In terms of the important social changes, the Cold War between the U.S.A. And the U.S.S.R. was ideologically important. This "politics of mutual intransigence" (Hobsbawm 234) was a symbol of democracy, individualism, and private enterprise vs. socialism, collectivism, and government regulation. This division overshadowed other rivalries that shaped world politics before it, stabilized the international situation, and perpetuated multiplied weapons (arms race).

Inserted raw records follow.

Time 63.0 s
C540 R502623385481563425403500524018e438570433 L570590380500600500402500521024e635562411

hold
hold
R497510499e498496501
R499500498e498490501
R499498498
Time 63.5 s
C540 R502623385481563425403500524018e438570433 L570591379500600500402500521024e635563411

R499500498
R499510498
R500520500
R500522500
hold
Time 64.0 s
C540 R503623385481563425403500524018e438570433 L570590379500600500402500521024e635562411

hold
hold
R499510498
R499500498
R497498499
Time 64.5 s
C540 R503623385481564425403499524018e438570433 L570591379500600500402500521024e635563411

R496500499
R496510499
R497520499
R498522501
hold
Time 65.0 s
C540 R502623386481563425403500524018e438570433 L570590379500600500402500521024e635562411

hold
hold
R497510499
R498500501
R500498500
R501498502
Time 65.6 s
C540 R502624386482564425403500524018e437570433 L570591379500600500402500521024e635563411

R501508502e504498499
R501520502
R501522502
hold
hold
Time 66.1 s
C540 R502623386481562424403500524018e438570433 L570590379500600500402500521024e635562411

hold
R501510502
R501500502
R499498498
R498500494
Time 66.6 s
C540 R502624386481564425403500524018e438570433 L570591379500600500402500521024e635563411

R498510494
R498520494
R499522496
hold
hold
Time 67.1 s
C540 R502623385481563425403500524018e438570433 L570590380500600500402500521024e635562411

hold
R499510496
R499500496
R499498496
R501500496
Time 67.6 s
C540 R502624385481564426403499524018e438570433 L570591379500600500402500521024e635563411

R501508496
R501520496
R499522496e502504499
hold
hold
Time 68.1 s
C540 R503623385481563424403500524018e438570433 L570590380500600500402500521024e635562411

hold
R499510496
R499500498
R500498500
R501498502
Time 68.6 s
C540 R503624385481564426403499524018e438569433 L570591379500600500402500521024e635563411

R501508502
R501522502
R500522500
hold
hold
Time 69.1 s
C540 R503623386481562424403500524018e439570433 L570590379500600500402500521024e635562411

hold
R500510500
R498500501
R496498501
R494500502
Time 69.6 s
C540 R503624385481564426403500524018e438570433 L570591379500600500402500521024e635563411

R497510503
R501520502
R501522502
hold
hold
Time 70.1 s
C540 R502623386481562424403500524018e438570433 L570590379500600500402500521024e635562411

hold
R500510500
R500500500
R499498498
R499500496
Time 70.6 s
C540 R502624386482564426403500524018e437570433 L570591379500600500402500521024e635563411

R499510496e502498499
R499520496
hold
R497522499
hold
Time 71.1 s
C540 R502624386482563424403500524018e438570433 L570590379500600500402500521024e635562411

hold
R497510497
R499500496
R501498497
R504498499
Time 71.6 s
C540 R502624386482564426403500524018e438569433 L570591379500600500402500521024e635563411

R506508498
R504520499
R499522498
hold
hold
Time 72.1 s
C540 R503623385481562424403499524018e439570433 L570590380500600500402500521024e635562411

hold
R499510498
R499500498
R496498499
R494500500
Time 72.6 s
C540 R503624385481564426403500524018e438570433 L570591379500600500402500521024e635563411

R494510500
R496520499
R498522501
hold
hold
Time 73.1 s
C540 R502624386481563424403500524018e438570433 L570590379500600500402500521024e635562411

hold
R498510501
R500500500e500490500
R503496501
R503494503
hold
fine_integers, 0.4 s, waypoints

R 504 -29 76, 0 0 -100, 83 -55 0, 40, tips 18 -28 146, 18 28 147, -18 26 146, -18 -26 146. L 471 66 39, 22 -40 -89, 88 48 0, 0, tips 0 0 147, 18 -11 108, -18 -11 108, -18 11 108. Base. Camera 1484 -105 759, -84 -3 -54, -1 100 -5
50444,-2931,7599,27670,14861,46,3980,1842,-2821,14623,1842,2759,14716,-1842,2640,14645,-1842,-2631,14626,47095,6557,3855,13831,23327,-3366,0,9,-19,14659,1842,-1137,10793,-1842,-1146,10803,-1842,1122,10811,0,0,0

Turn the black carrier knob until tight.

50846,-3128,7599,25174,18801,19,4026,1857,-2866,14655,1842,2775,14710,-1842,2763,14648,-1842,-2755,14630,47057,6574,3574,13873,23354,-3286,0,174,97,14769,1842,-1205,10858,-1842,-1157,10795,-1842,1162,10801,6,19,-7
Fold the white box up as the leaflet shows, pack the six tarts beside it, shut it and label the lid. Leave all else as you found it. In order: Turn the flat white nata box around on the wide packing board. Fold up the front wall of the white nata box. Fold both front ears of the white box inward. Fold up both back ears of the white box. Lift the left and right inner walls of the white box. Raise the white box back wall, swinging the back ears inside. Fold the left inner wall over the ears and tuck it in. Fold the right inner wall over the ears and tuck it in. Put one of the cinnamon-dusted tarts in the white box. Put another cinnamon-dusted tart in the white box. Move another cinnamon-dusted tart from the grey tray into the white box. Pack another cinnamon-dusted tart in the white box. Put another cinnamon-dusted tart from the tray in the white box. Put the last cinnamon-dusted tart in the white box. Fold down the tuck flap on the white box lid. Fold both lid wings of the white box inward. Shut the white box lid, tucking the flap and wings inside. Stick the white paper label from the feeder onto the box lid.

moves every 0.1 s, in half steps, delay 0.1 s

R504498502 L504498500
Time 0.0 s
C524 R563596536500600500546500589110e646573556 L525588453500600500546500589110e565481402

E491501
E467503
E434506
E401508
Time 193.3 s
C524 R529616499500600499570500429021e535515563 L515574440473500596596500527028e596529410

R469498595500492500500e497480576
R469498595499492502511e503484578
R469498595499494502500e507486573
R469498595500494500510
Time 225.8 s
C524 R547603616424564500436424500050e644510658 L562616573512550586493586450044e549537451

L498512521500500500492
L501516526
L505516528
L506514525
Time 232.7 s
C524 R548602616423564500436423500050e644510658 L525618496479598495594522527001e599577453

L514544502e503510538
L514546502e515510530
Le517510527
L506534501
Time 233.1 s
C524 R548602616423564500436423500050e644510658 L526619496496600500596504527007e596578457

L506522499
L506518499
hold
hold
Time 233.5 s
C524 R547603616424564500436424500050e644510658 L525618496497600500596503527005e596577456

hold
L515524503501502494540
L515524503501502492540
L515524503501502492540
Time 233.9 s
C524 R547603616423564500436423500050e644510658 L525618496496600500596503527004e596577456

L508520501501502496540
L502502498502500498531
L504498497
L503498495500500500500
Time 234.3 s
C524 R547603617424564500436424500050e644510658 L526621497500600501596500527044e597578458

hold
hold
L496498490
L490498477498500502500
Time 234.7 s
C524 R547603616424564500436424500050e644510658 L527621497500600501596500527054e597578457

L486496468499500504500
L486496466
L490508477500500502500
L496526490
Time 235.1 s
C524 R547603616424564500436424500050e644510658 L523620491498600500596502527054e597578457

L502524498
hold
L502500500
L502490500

Another social change came with new production techniques. By contrast with pre-WWII, he says, "The world economy was thus growing at an explosive rate" (Hobsbawm 261). The automobile came to Europe and Latin America. Trucks and buses became a major form of transportation. The whole new industry spread to Europe with its assembly line model of mass production. This technique had rippling effects in other areas such as food and house construction. Its social effect was huge. He writes, "Goods and services previously confined to minorities were now produced for a mass market" (Hobsbawm 264). In other words, the world became consumerist during the 1950s. Tourism was commercialized. Luxury objects such as the refrigerator, the washing machine, and the telephone became common standards of comfort. Affluence moved the standard of living up for all average people, who now had access to machines and devices that were once considered luxuries. All this occurred through a technological revolution based on scientific advances. Plastics revolutionized products. Integrated circuits, lasers, transistors, and batteries made things available (such as the radio and television) that changed the social fabric of life.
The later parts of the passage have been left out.